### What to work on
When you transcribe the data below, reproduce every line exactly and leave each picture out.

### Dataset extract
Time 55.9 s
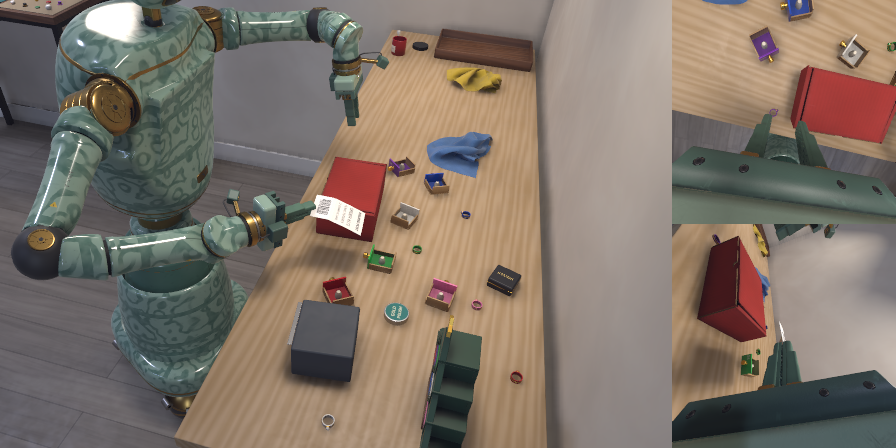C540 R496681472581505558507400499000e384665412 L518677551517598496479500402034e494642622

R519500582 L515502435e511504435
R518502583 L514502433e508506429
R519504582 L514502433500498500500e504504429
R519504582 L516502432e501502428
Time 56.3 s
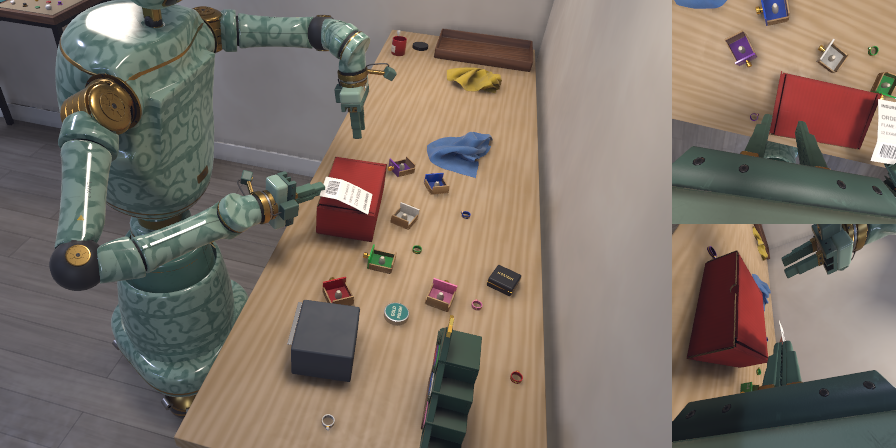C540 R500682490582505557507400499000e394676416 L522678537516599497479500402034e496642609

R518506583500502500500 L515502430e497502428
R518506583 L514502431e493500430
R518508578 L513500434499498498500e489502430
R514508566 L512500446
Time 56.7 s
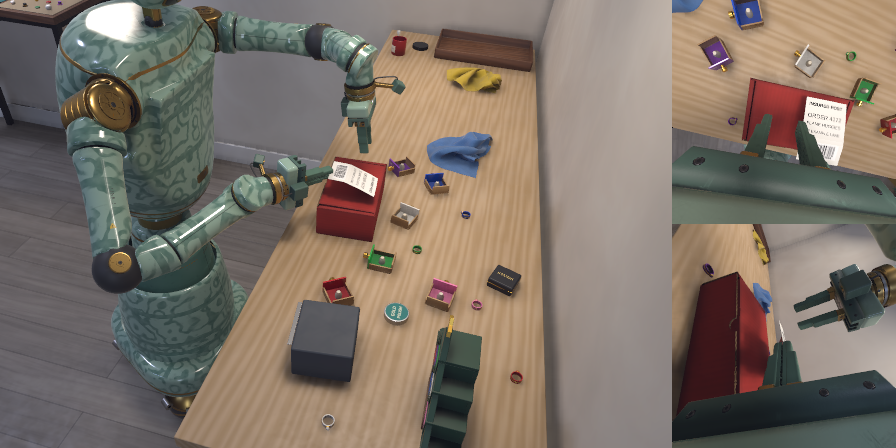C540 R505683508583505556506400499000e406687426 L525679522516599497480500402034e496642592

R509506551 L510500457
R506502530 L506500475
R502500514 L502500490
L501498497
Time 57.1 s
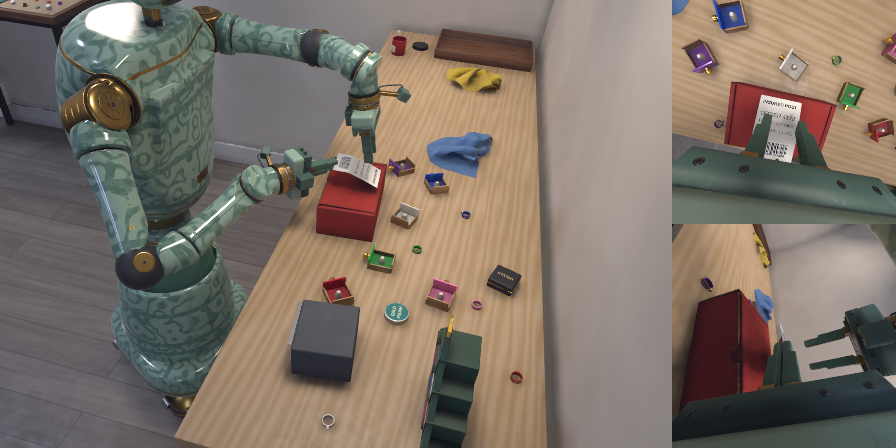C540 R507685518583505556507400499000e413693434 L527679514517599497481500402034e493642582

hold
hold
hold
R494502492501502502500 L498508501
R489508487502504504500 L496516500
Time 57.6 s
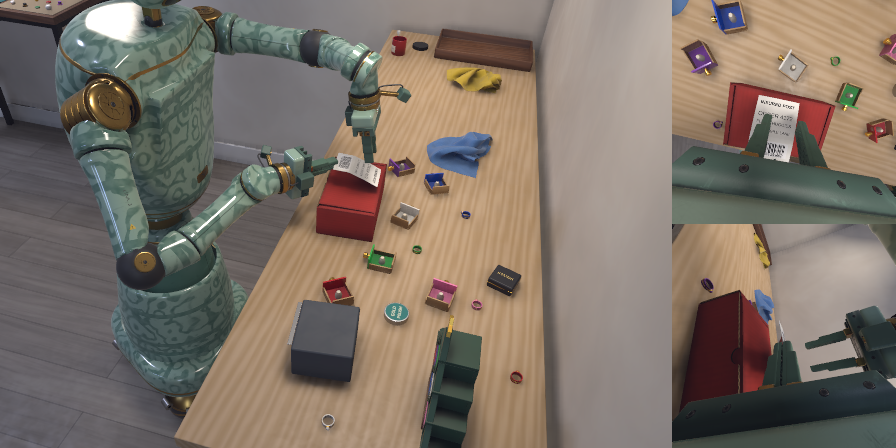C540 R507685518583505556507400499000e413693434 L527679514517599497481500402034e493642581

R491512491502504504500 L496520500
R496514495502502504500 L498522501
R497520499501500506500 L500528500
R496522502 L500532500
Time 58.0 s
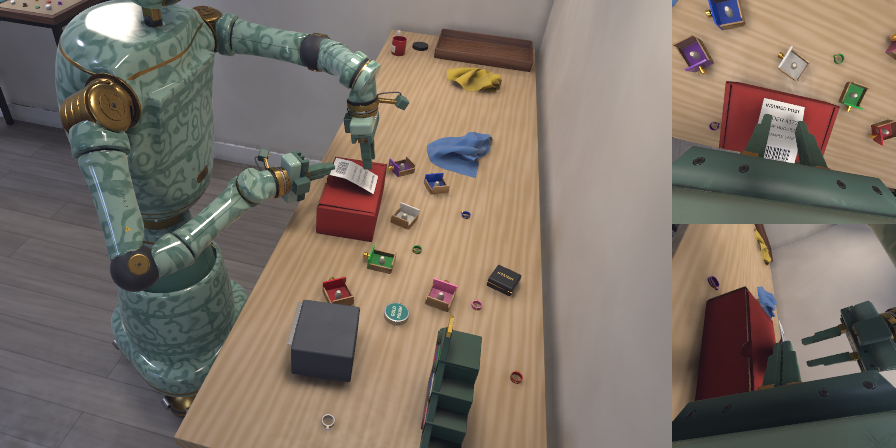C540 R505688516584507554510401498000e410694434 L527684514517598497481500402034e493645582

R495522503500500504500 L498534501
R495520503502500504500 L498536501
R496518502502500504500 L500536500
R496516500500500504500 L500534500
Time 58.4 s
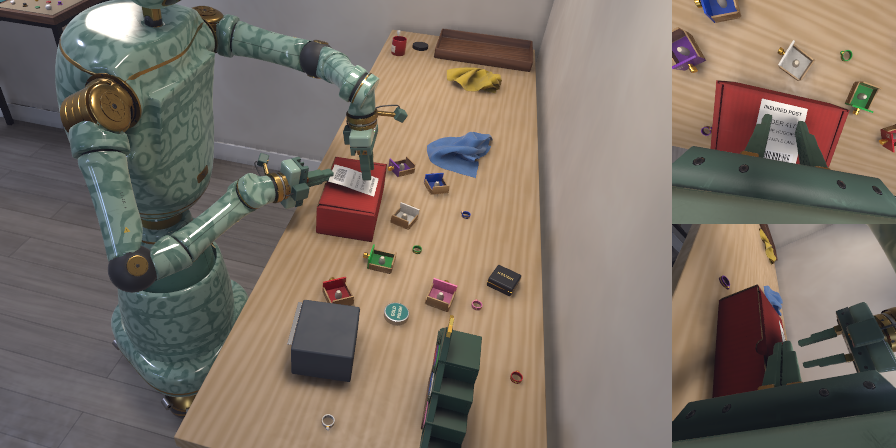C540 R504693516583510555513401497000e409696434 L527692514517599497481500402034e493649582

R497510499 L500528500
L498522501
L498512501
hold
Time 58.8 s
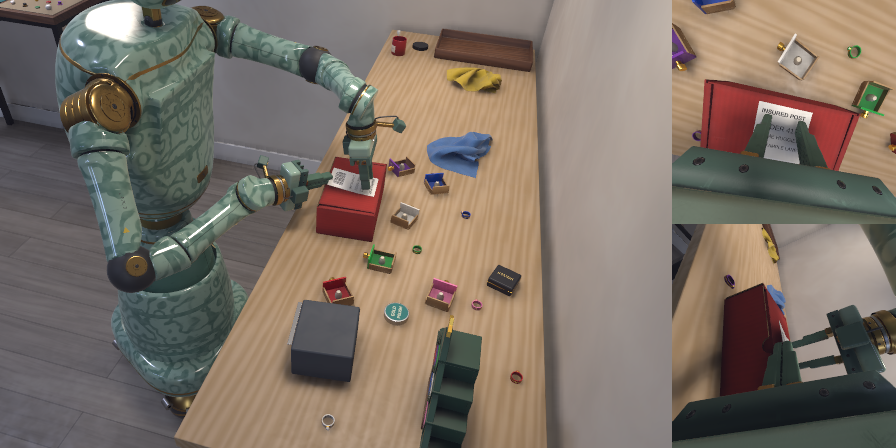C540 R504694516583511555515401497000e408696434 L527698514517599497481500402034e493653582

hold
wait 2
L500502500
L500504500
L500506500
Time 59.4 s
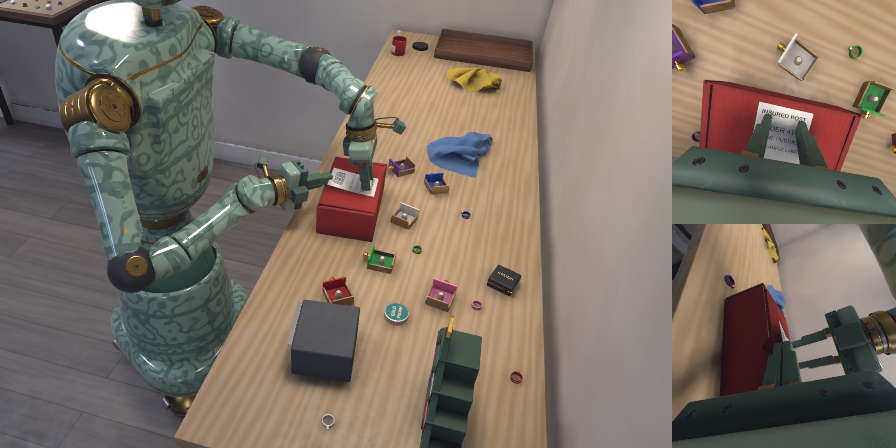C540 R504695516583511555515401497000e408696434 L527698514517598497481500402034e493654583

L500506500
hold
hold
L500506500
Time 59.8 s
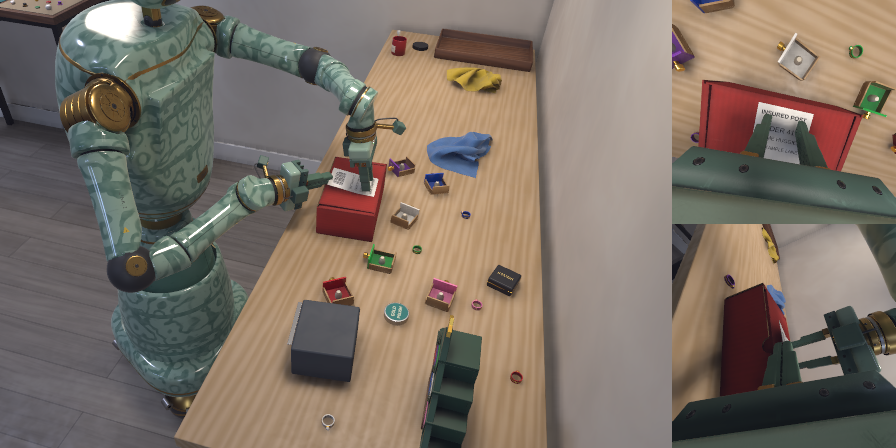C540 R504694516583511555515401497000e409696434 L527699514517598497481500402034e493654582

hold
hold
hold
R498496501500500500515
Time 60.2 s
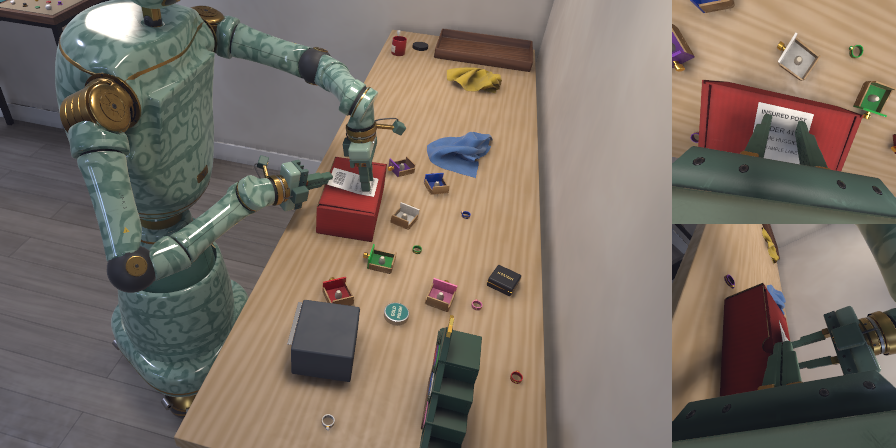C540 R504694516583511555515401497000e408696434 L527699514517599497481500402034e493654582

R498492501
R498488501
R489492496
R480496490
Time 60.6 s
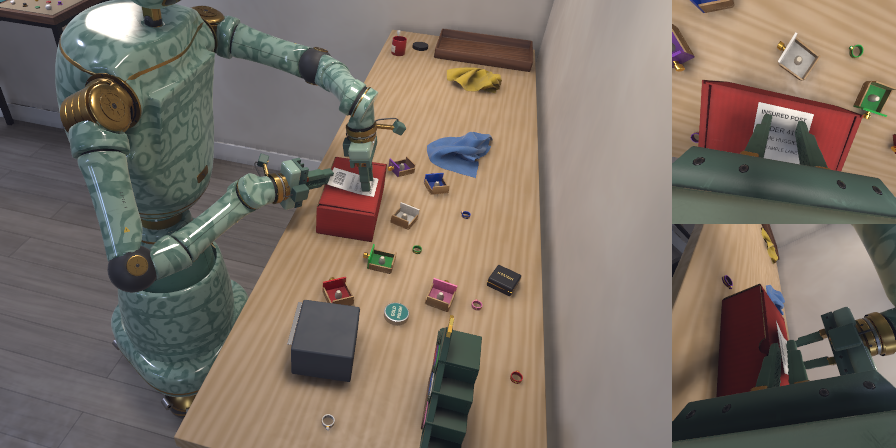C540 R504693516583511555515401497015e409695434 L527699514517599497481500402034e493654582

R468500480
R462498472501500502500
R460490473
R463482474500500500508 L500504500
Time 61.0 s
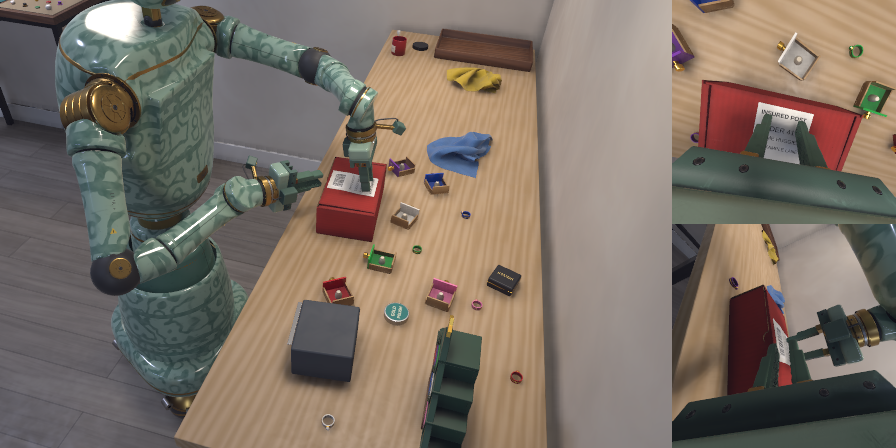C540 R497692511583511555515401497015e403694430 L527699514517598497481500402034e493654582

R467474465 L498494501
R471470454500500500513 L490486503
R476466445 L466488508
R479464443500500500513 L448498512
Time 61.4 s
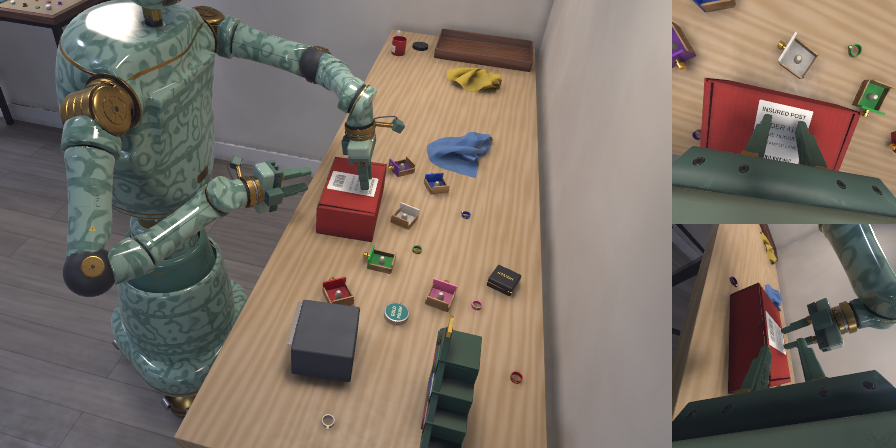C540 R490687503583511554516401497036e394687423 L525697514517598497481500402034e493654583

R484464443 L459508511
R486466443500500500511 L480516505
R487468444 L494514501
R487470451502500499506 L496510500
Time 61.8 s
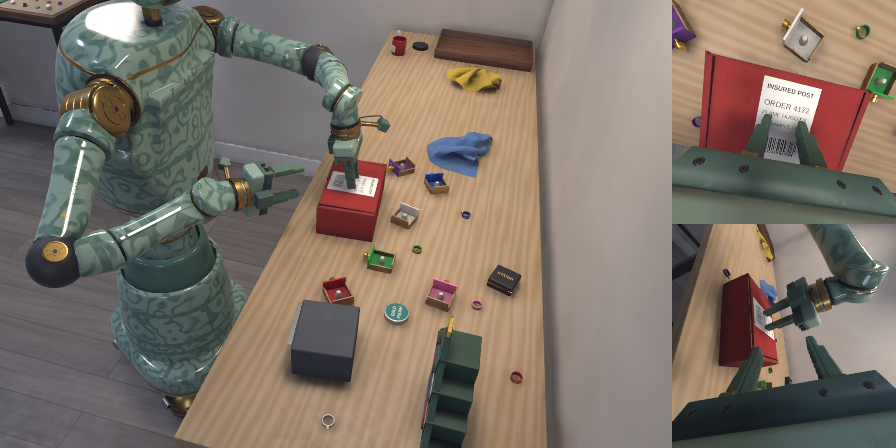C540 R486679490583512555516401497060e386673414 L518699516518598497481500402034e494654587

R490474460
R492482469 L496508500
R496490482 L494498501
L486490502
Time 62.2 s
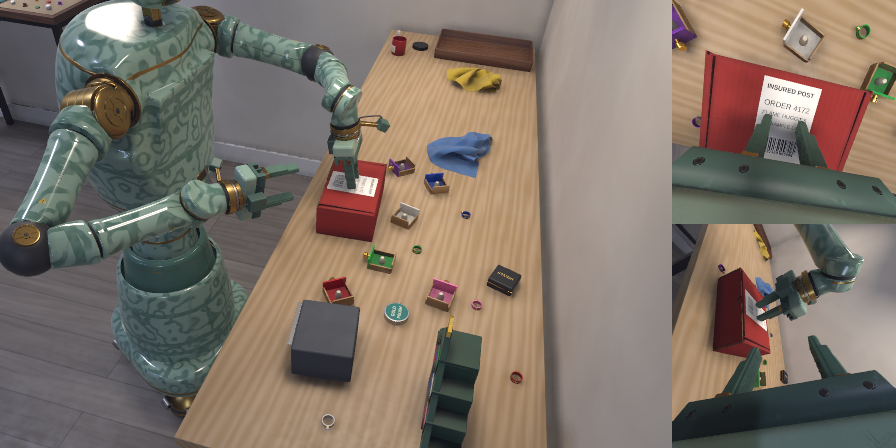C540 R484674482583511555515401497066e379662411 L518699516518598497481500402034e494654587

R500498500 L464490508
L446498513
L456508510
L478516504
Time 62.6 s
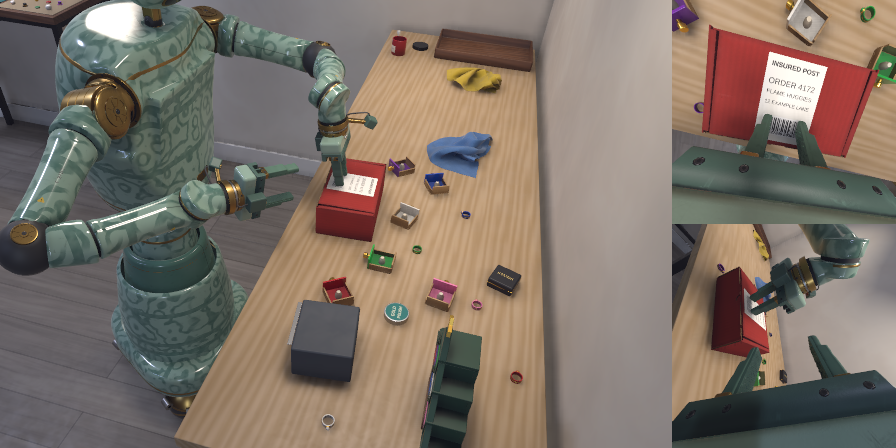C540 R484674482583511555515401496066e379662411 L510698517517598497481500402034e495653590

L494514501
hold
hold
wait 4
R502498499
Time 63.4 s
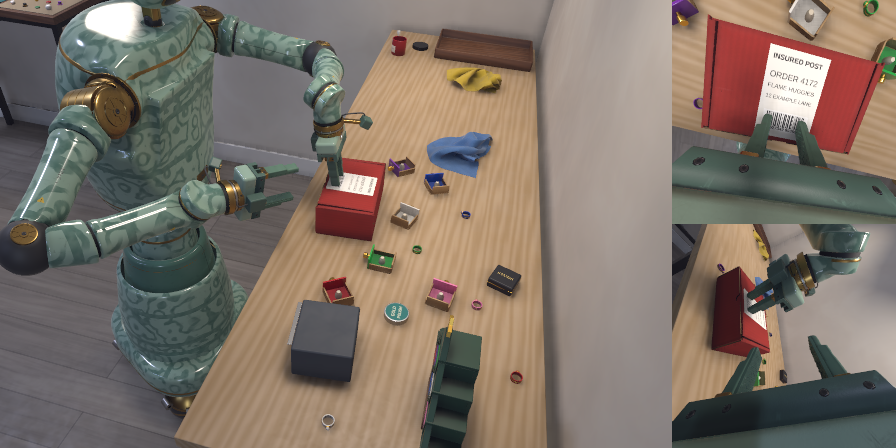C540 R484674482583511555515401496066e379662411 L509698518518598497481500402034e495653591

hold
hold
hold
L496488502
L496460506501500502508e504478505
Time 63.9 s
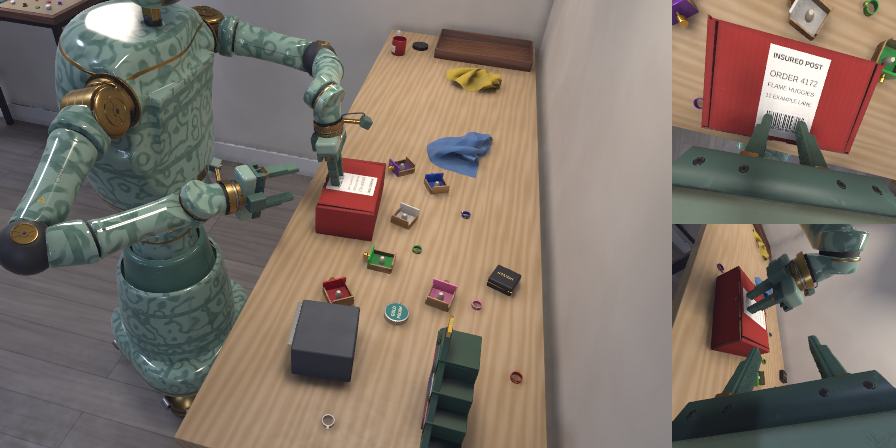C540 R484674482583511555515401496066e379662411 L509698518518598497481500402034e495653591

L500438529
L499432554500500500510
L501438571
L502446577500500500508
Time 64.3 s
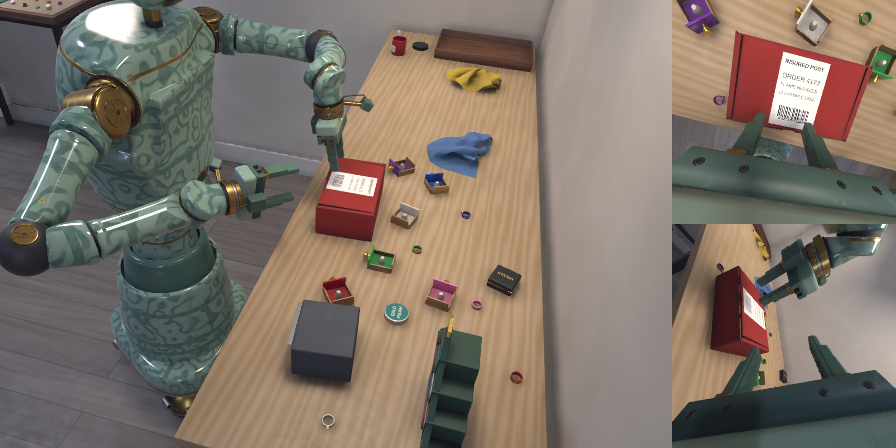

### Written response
Time 55.9 s
C540 R496681472581505558507400499000e384665412 L518677551517598496479500402034e494642622

R519500582 L515502435e511504435
R518502583 L514502433e508506429
R519504582 L514502433500498500500e504504429
R519504582 L516502432e501502428
Time 56.3 s
C540 R500682490582505557507400499000e394676416 L522678537516599497479500402034e496642609

R518506583500502500500 L515502430e497502428
R518506583 L514502431e493500430
R518508578 L513500434499498498500e489502430
R514508566 L512500446
Time 56.7 s
C540 R505683508583505556506400499000e406687426 L525679522516599497480500402034e496642592

R509506551 L510500457
R506502530 L506500475
R502500514 L502500490
L501498497
Time 57.1 s
C540 R507685518583505556507400499000e413693434 L527679514517599497481500402034e493642582

hold
hold
hold
R494502492501502502500 L498508501
R489508487502504504500 L496516500
Time 57.6 s
C540 R507685518583505556507400499000e413693434 L527679514517599497481500402034e493642581

R491512491502504504500 L496520500
R496514495502502504500 L498522501
R497520499501500506500 L500528500
R496522502 L500532500
Time 58.0 s
C540 R505688516584507554510401498000e410694434 L527684514517598497481500402034e493645582

R495522503500500504500 L498534501
R495520503502500504500 L498536501
R496518502502500504500 L500536500
R496516500500500504500 L500534500
Time 58.4 s
C540 R504693516583510555513401497000e409696434 L527692514517599497481500402034e493649582

R497510499 L500528500
L498522501
L498512501
hold
Time 58.8 s
C540 R504694516583511555515401497000e408696434 L527698514517599497481500402034e493653582

hold
wait 2
L500502500
L500504500
L500506500
Time 59.4 s
C540 R504695516583511555515401497000e408696434 L527698514517598497481500402034e493654583

L500506500
hold
hold
L500506500
Time 59.8 s
C540 R504694516583511555515401497000e409696434 L527699514517598497481500402034e493654582

hold
hold
hold
R498496501500500500515
Time 60.2 s
C540 R504694516583511555515401497000e408696434 L527699514517599497481500402034e493654582

R498492501
R498488501
R489492496
R480496490
Time 60.6 s
C540 R504693516583511555515401497015e409695434 L527699514517599497481500402034e493654582

R468500480
R462498472501500502500
R460490473
R463482474500500500508 L500504500
Time 61.0 s
C540 R497692511583511555515401497015e403694430 L527699514517598497481500402034e493654582

R467474465 L498494501
R471470454500500500513 L490486503
R476466445 L466488508
R479464443500500500513 L448498512
Time 61.4 s
C540 R490687503583511554516401497036e394687423 L525697514517598497481500402034e493654583

R484464443 L459508511
R486466443500500500511 L480516505
R487468444 L494514501
R487470451502500499506 L496510500
Time 61.8 s
C540 R486679490583512555516401497060e386673414 L518699516518598497481500402034e494654587

R490474460
R492482469 L496508500
R496490482 L494498501
L486490502
Time 62.2 s
C540 R484674482583511555515401497066e379662411 L518699516518598497481500402034e494654587

R500498500 L464490508
L446498513
L456508510
L478516504
Time 62.6 s
C540 R484674482583511555515401496066e379662411 L510698517517598497481500402034e495653590

L494514501
hold
hold
wait 4
R502498499
Time 63.4 s
C540 R484674482583511555515401496066e379662411 L509698518518598497481500402034e495653591

hold
hold
hold
L496488502
L496460506501500502508e504478505
Time 63.9 s
C540 R484674482583511555515401496066e379662411 L509698518518598497481500402034e495653591

L500438529
L499432554500500500510
L501438571
L502446577500500500508
Time 64.3 s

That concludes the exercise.